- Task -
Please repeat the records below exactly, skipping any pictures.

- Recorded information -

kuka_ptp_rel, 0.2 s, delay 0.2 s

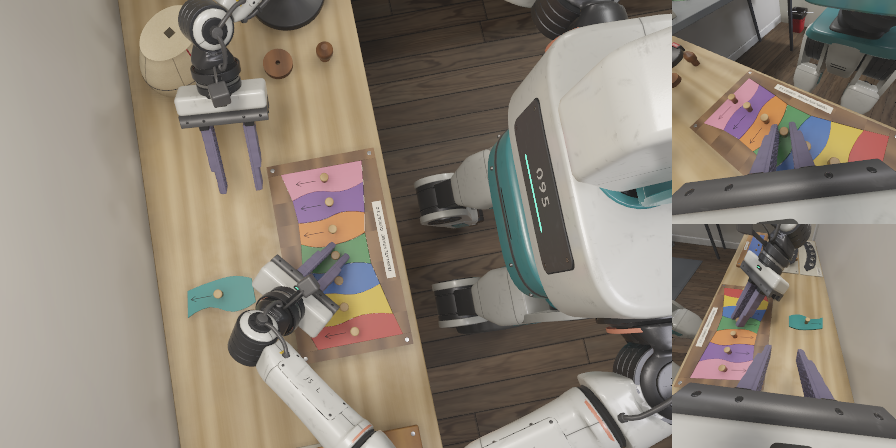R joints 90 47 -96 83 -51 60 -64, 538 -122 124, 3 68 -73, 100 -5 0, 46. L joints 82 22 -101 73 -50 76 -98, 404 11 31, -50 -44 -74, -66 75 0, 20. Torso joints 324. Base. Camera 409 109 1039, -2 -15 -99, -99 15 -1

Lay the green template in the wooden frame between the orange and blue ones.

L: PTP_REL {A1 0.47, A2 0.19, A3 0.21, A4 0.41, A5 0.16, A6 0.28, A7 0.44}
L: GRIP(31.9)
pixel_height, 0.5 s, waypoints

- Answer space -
kuka_ptp_rel, 0.2 s, delay 0.2 s

R joints 90 47 -96 83 -51 60 -64, 538 -122 124, 3 68 -73, 100 -5 0, 46. L joints 82 22 -101 73 -50 76 -98, 404 11 31, -50 -44 -74, -66 75 0, 20. Torso joints 324. Base. Camera 409 109 1039, -2 -15 -99, -99 15 -1

Lay the green template in the wooden frame between the orange and blue ones.

L: PTP_REL {A1 0.47, A2 0.19, A3 0.21, A4 0.41, A5 0.16, A6 0.28, A7 0.44}
L: GRIP(31.9)
pixel_height, 0.5 s, waypoints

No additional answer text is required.